Science and Christian Belief
- Discipline: Philosophy, religious studies, science and religion
- Language: English
- Edited by: Andrew Jackson, Sam McKee, Todd Kantchev

Publication details
- History: 1989–present
- Publisher: Christians in Science and the Victoria Institute (United Kingdom)
- Frequency: Biannually

Standard abbreviations
- ISO 4: Sci. Christ. Belief

Indexing
- ISSN: 0954-4194
- LCCN: 91643099

Links
- Journal homepage; Online archive;

= Science and Christian Belief =

Science and Christian Belief is a biannual peer-reviewed academic journal published by Christians in Science and the Victoria Institute. The editors-in-chief are Dr Andrew Jackson (Articles Editor), Sam McKee (Assistant Editor) and Dr Todd Kantchev (Reviews Editor).

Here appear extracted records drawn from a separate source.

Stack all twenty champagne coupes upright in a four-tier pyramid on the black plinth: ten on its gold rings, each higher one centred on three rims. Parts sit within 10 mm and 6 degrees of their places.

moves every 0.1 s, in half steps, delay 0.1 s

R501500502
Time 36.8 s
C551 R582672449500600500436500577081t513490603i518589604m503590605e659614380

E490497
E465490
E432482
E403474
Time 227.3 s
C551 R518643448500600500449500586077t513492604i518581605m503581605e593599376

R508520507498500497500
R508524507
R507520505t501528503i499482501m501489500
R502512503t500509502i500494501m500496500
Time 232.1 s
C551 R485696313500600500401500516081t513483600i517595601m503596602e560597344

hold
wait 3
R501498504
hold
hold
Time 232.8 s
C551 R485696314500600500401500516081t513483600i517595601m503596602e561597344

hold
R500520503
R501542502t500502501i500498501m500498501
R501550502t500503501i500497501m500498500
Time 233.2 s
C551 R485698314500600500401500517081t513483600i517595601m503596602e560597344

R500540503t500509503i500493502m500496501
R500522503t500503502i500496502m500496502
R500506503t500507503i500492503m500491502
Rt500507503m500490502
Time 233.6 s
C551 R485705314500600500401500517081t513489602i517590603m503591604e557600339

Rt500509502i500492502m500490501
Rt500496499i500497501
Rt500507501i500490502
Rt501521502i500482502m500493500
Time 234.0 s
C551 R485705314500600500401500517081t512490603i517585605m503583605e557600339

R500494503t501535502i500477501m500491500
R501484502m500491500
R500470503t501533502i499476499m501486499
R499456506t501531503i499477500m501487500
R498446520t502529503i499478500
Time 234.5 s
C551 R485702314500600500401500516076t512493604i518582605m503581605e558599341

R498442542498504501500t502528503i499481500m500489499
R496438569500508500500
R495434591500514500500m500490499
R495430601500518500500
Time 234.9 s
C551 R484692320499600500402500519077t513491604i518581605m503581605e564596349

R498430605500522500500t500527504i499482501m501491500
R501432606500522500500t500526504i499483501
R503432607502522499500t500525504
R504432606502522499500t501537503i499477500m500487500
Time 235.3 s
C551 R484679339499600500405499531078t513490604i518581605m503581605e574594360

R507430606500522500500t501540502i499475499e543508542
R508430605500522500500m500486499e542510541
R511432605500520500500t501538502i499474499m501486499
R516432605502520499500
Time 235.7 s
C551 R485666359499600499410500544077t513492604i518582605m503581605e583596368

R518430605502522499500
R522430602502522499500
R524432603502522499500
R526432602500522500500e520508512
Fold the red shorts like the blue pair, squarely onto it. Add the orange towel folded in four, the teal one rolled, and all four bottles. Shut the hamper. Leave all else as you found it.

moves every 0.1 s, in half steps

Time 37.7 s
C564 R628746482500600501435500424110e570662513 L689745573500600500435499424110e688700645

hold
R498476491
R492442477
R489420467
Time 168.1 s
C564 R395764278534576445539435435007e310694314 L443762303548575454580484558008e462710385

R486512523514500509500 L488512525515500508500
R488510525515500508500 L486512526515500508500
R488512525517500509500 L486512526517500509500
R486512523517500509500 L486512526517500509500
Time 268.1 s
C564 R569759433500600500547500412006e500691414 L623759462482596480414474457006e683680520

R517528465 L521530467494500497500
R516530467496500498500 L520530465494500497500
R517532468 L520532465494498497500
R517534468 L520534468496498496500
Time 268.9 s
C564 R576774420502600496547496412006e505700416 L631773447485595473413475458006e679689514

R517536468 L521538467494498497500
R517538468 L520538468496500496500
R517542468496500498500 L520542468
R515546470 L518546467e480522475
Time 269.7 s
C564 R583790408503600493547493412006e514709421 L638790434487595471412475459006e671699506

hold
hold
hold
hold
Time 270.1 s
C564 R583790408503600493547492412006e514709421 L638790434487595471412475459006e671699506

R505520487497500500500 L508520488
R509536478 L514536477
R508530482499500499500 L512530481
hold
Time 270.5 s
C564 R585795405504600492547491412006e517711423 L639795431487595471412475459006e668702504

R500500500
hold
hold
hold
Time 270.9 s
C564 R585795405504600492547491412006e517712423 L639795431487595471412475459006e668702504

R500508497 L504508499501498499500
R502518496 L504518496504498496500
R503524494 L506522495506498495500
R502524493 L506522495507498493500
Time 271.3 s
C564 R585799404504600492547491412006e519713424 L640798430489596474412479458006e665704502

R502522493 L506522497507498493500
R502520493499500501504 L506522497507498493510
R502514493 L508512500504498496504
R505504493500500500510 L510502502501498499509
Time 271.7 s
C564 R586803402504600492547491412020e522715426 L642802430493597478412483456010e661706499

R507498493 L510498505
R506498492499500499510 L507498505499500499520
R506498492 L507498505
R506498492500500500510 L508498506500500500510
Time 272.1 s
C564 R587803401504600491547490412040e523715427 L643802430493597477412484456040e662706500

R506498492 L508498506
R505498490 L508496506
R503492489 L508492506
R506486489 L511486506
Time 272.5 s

The journal was established in 1989, with Oliver Barclay and A. Brian Robins as co-editors-in-chief. It is abstracted and indexed in New Testament Abstracts, Religion Index One: Periodicals, and Religious & Theological Abstracts, and is distributed by EBSCO Information Services as part of Academic Search and other collections. The journal is free to members of Christians in Science.

The Victoria Institute (also known as the Philosophical Society of Great Britain) published the Journal of the Transactions of The Victoria Institute, which was established in 1866; it was renamed Faith and Thought in 1958, and then merged with the (informal) CIS Bulletin in 1989, obtaining its current name, Faith and Thought.